Para o representante do Banco Interamericano de Desenvolvimento (BID), Morgan Doyle, o Brasil tem um papel de liderança ao trazer a questão da transição ecológica ao centro da discussão durante sua presidência do G20. E o BID, destaca, tem o papel de servir como uma ponte para financiar mais projetos e aproveitar as oportunidades que o Brasil oferece”.
— Queremos criar mecanismos e parcerias com o governo para reduzir as percepções de riscos [a esses projetos] e tirá-los do papel. Porque não adianta apenas alocarmos recursos, temos que ter impacto lá na ponta, a longo prazo, trazer avaliações empíricas do que funciona ou não — diz Doyle. — Nosso papel é ser um parceiro, ter articulação com o setor público e privado para que os projetos tenham sucesso.
Compromisso global
A sócia sênior da consultoria de estratégia e sustentabilidade Catavento, Bruna Mascotte, acredita que há muitos investidores e fundos que têm interesse em financiar projetos do tipo no Brasil, mas o retorno às vezes não é atrativo. Ela explica que um dos desafios para retirar projetos do papel muitas vezes é o alto custo de capital a ser investido, tornando-os inviáveis. É aí que entra o papel do governo, dos bancos e instituições laterais, que podem agir para reduzir o fator de risco para potenciais investidores, destaca Mascotte.
— Nós conseguimos colocar a discussão do financiamento climático no centro das discussões, o que ajuda a obter mais recursos. Mas cada país deve fazer seu dever de casa. O Brasil, como dissemos, está bem posicionado, mas ainda tem onde melhorar, como estabilidade jurídica, a minimização dos riscos de governança e interferência política, para que a gente seja um país interessante aos que queiram investir na gente.

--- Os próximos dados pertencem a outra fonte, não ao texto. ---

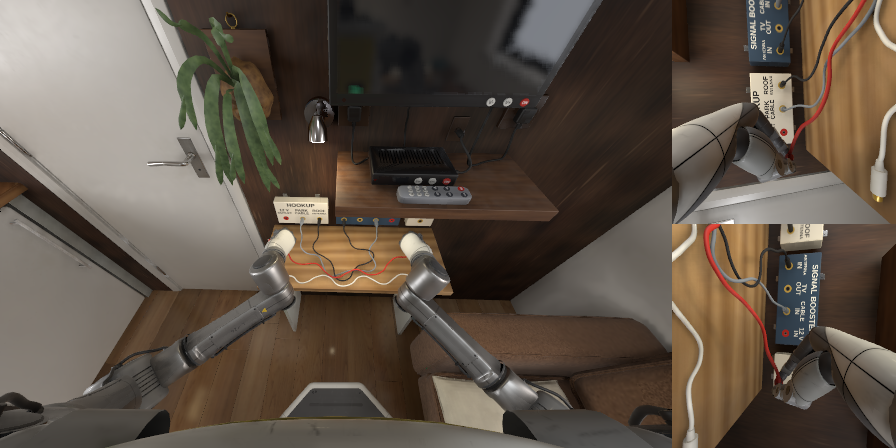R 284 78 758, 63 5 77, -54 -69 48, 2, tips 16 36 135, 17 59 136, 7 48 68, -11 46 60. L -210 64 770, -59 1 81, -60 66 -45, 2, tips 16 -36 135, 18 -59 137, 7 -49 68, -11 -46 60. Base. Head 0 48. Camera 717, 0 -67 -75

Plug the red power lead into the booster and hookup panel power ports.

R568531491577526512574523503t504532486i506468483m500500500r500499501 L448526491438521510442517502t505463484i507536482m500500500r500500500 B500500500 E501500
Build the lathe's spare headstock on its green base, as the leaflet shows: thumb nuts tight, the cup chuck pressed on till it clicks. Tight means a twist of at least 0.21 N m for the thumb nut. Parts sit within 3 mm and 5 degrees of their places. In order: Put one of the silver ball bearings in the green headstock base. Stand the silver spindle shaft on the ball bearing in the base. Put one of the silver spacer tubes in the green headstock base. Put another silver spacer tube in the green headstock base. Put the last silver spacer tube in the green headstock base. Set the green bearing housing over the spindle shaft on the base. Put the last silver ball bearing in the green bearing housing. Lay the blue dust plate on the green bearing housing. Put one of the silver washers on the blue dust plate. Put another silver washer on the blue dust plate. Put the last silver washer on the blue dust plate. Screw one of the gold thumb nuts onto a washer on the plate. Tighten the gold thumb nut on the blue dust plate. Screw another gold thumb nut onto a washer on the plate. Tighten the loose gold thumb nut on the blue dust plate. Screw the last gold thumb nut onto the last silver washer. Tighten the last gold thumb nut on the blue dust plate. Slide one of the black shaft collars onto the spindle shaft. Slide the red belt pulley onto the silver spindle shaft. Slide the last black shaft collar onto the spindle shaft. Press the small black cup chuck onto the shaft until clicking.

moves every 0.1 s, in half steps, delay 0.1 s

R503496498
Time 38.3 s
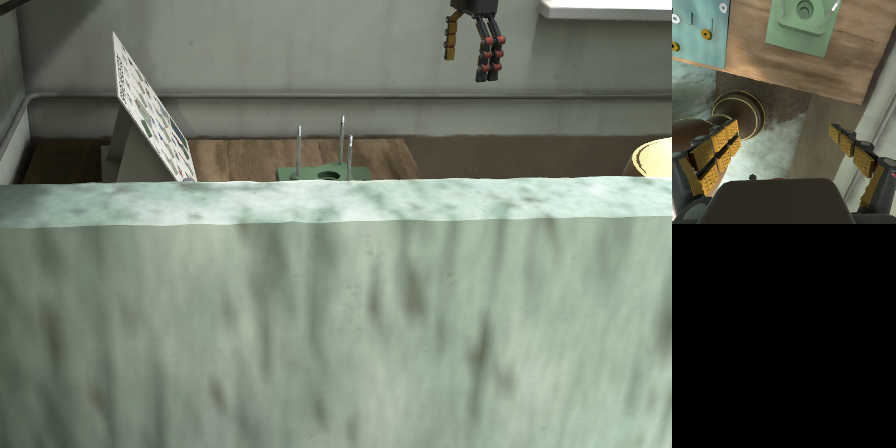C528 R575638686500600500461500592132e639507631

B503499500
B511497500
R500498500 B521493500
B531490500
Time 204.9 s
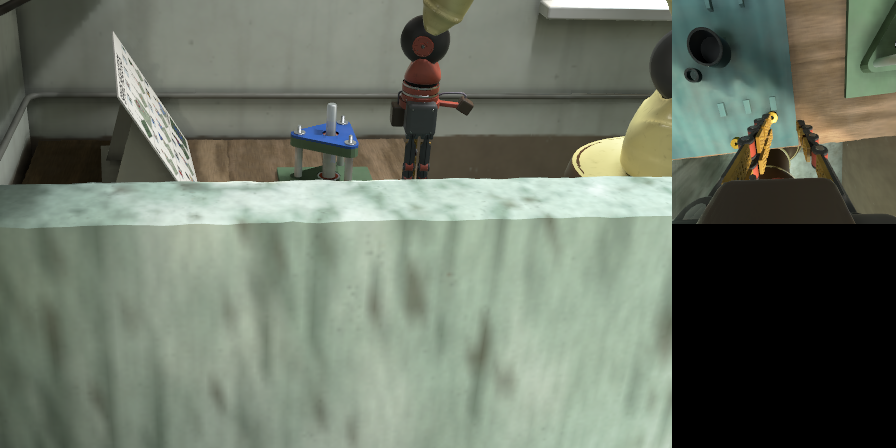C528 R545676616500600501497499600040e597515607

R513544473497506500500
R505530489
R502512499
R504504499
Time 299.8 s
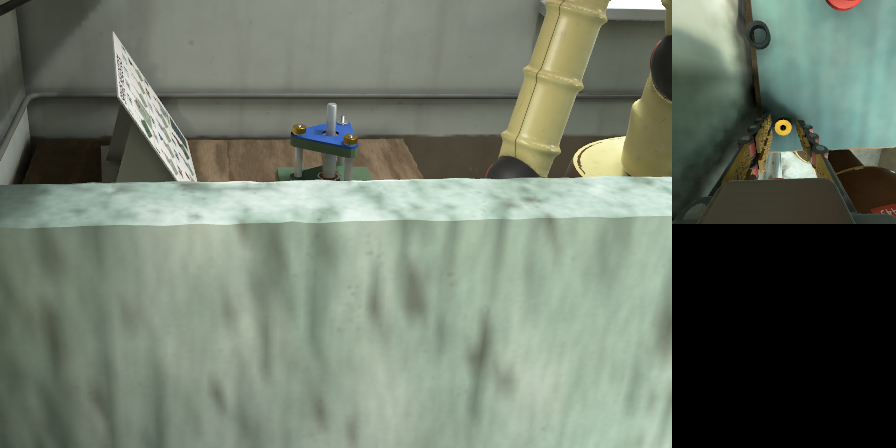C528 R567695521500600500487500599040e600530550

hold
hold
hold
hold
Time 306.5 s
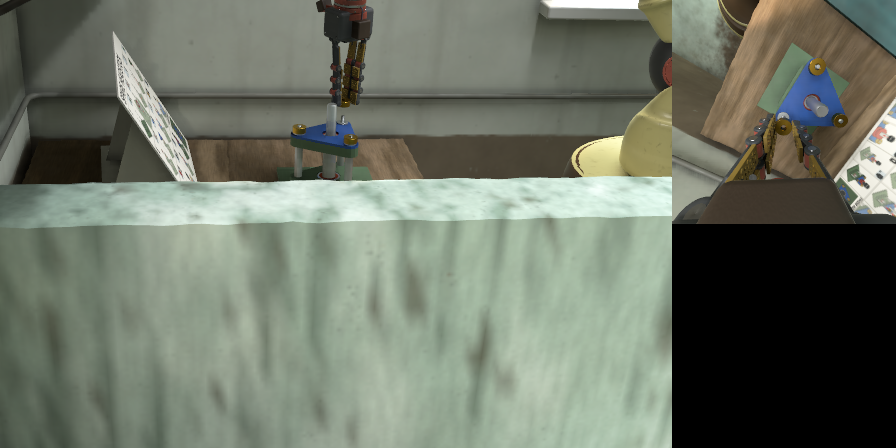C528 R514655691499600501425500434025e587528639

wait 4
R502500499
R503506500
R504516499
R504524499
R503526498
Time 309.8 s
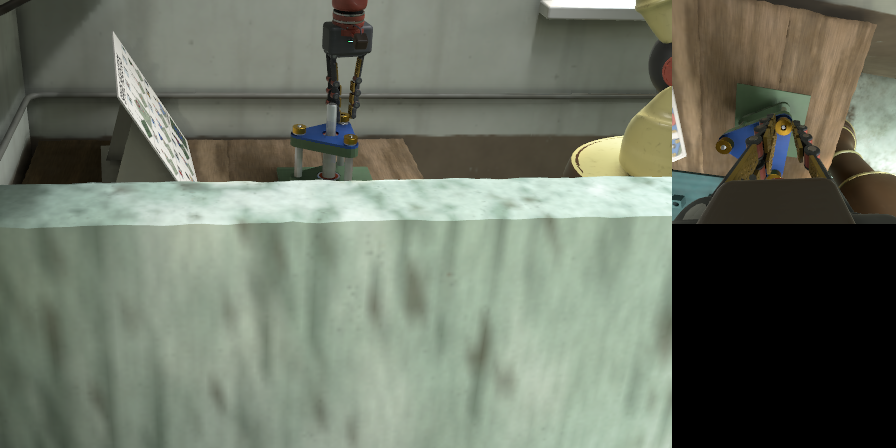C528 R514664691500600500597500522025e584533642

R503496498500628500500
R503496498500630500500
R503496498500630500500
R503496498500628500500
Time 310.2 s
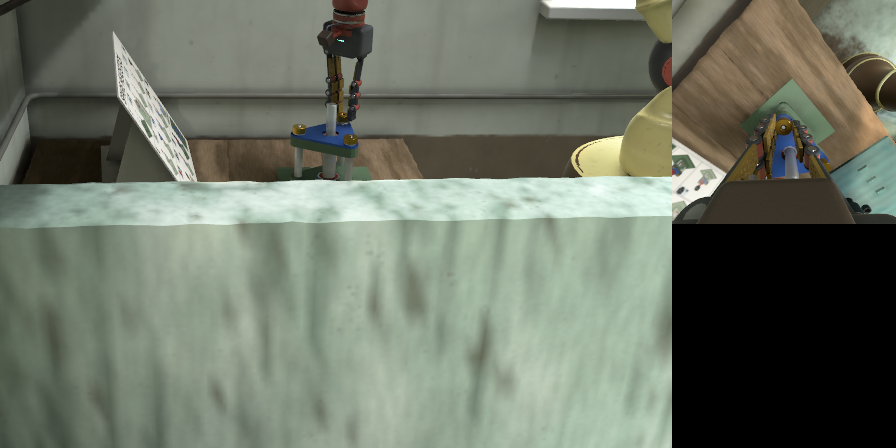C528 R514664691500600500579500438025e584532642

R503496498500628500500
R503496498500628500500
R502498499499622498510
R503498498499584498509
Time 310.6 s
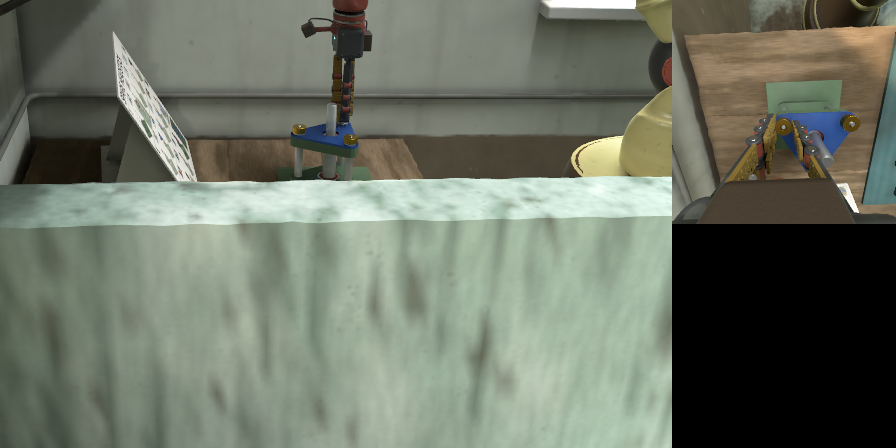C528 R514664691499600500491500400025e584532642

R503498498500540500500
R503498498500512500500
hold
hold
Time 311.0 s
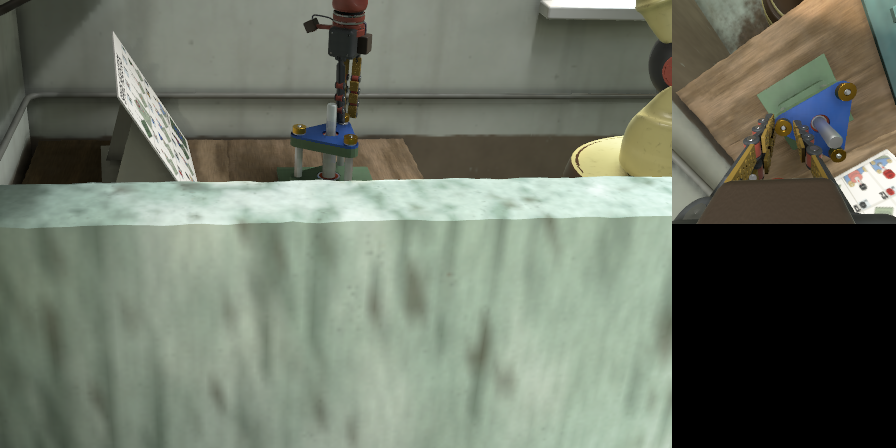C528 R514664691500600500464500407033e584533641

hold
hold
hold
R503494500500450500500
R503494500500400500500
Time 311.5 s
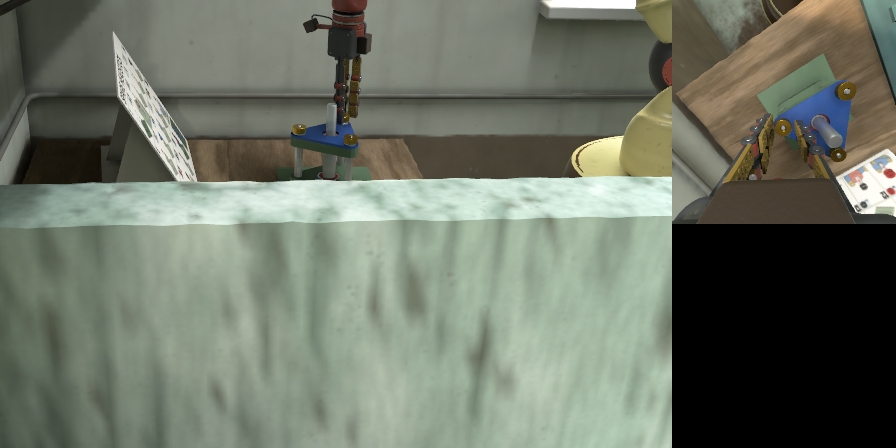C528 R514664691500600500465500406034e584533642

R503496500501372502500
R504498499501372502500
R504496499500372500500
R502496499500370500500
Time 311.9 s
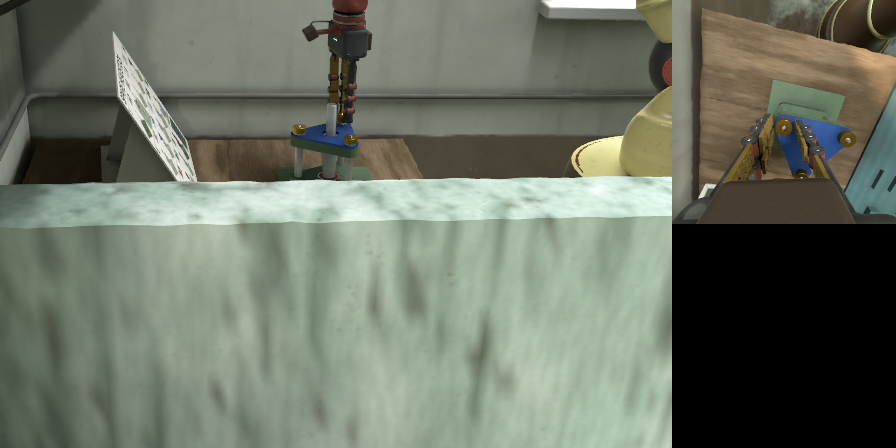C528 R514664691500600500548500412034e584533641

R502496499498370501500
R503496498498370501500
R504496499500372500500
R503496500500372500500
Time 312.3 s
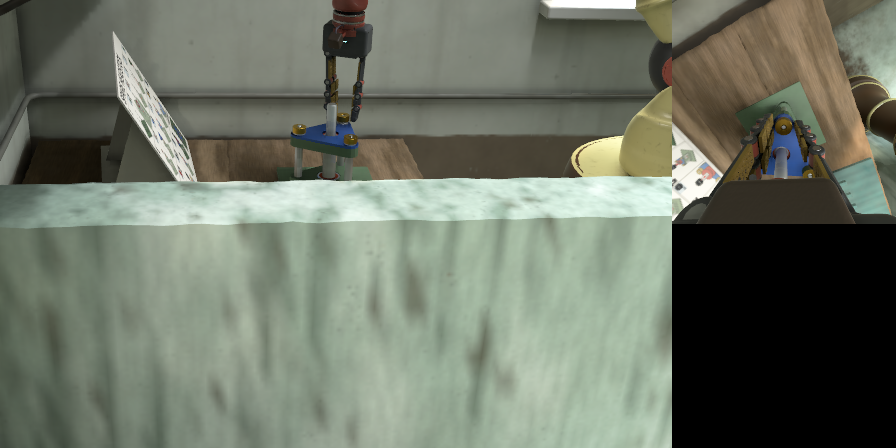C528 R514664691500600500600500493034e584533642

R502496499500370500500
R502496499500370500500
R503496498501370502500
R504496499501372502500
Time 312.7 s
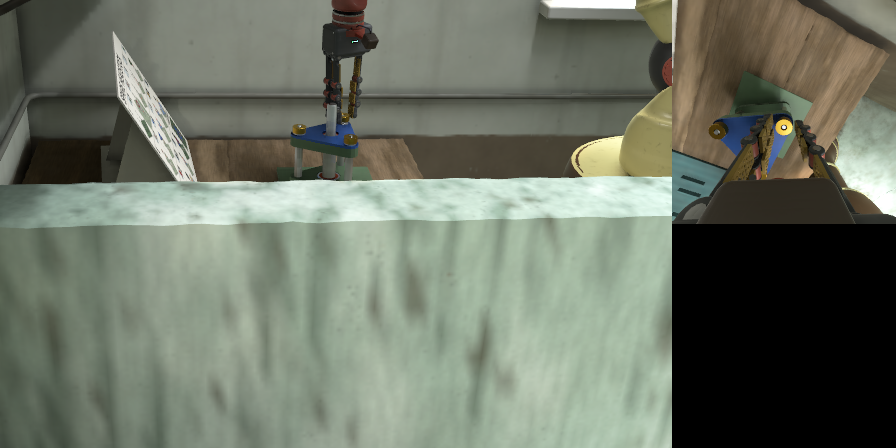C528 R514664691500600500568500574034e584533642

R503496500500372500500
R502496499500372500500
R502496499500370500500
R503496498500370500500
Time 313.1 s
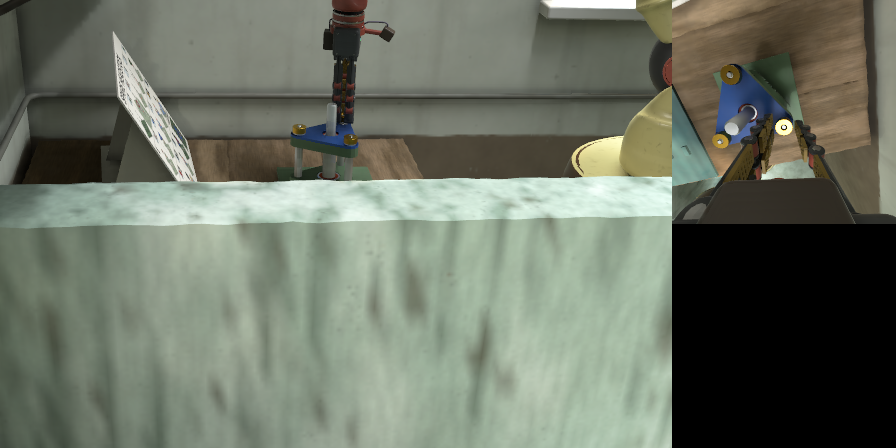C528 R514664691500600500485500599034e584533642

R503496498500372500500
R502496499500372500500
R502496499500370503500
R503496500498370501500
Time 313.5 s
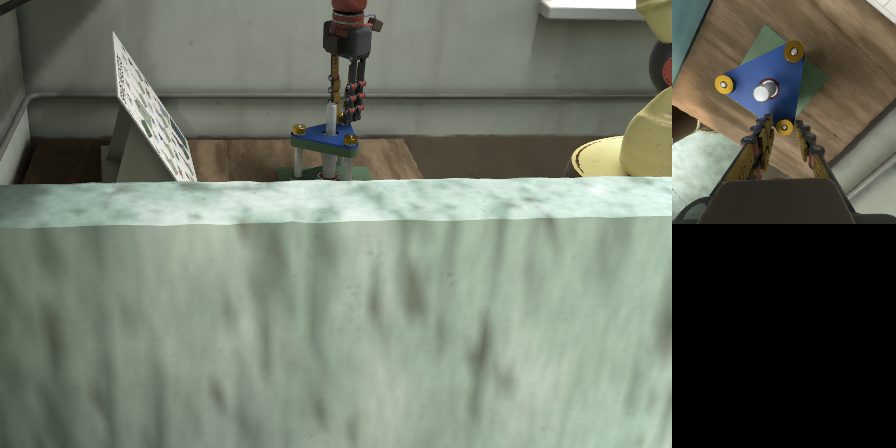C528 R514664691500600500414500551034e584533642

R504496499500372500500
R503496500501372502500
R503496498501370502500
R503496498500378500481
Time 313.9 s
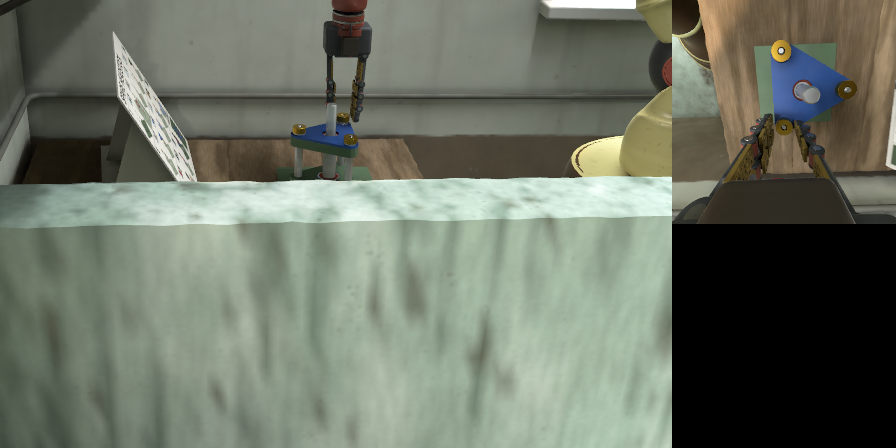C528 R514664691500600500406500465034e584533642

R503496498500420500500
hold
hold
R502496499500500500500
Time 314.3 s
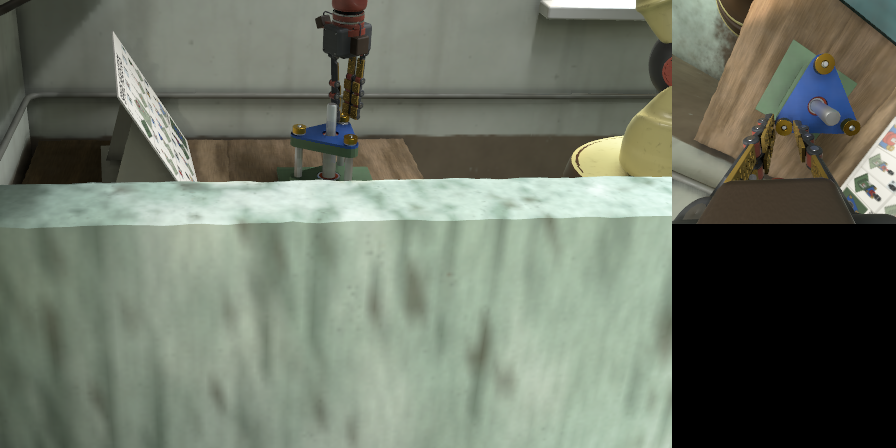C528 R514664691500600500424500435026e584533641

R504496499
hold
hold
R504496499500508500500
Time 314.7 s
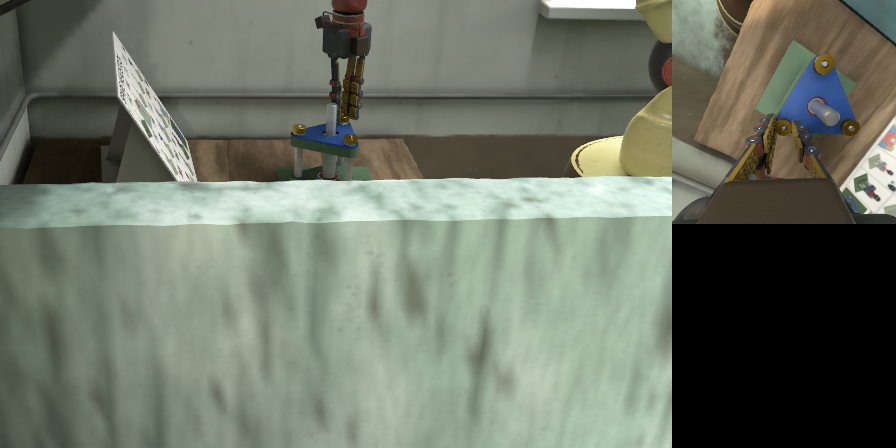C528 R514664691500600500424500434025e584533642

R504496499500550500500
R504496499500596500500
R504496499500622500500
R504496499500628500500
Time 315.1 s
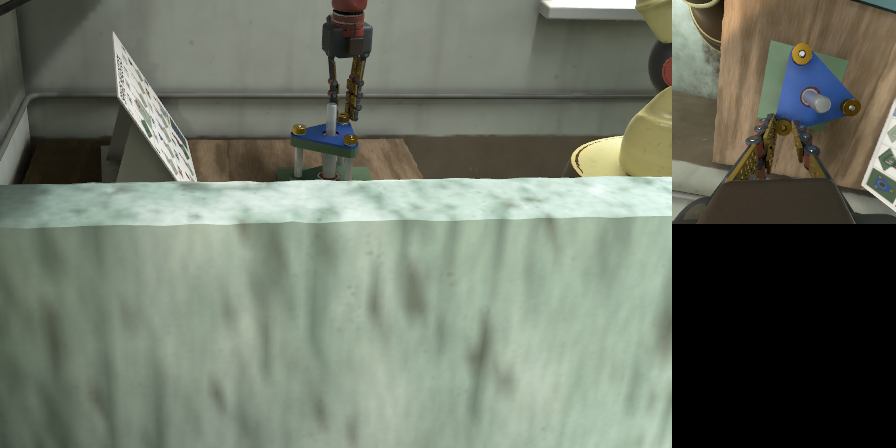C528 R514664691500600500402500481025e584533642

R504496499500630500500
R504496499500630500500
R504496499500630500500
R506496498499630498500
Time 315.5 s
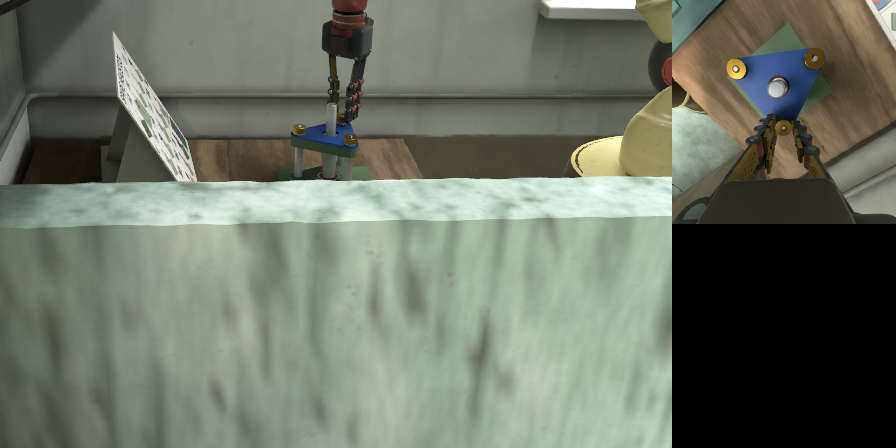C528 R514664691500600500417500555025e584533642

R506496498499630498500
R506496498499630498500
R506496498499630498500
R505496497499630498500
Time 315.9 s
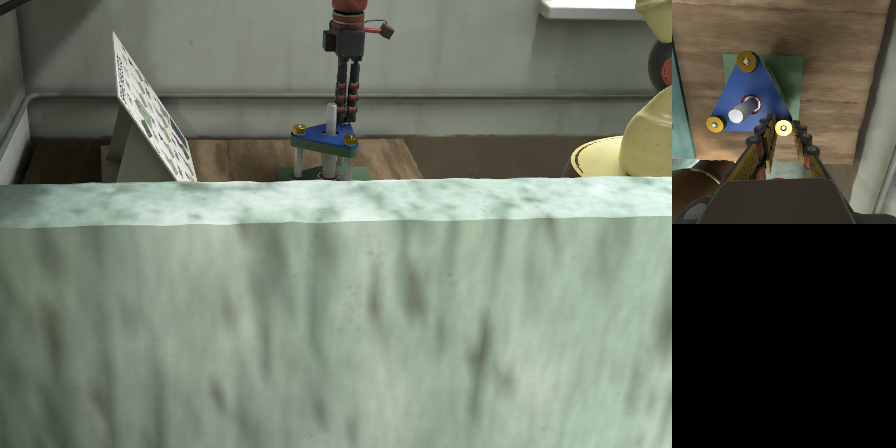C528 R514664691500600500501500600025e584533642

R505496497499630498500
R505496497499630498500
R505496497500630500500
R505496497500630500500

A cooperação global no compromisso com a erradicação da extrema pobreza até 2030, na avaliação do sociólogo e pesquisador do Ipea, Pedro Ferreira de Souza, ficou mais difícil nos últimos anos, sobretudo após a pandemia de Covid-19. Mas ele destaca que o Brasil está numa posição privilegiada para tratar do assunto, servindo de exemplo aos demais países, não apenas no lado orçamentário, como também na implementação de programas destinados ao combate à pobreza, como o Bolsa Família.
Apesar disso, ele defende a necessidade de continuar a priorizar os financiamentos nessa área mesmo que o objetivo de erradicação da pobreza até 2030, com base na agenda de desenvolvimento da ONU, seja alcançado.
—Essa é uma bandeira boa que o país está levantando agora. Mas mesmo que a gente alcance esse objetivo, é preciso continuar pensando nisso — diz o pesquisador. — Se você tem uma rede de proteção social que é ampla e generosa o suficiente, um mercado aquecido para o trabalhador e para evitar grandes crises, a gente tem potencial pra ter resultados muito bons a longo prazo. A pobreza global hoje está cada vez mais concentrada em países que têm muita dificuldade para crescer, especialmente na África subsaariana. E o Brasil tem muito a oferecer como liderança nesse quesito.
Grottera concorda:
— Os olhos se voltaram para o Brasil pela nossa vocação natural e liderança histórica nessa agenda. Claro que G20, COP30 em Belém, ajudam. Vamos aproveitar para fazer o nosso melhor com as oportunidades que se apresentam para nós.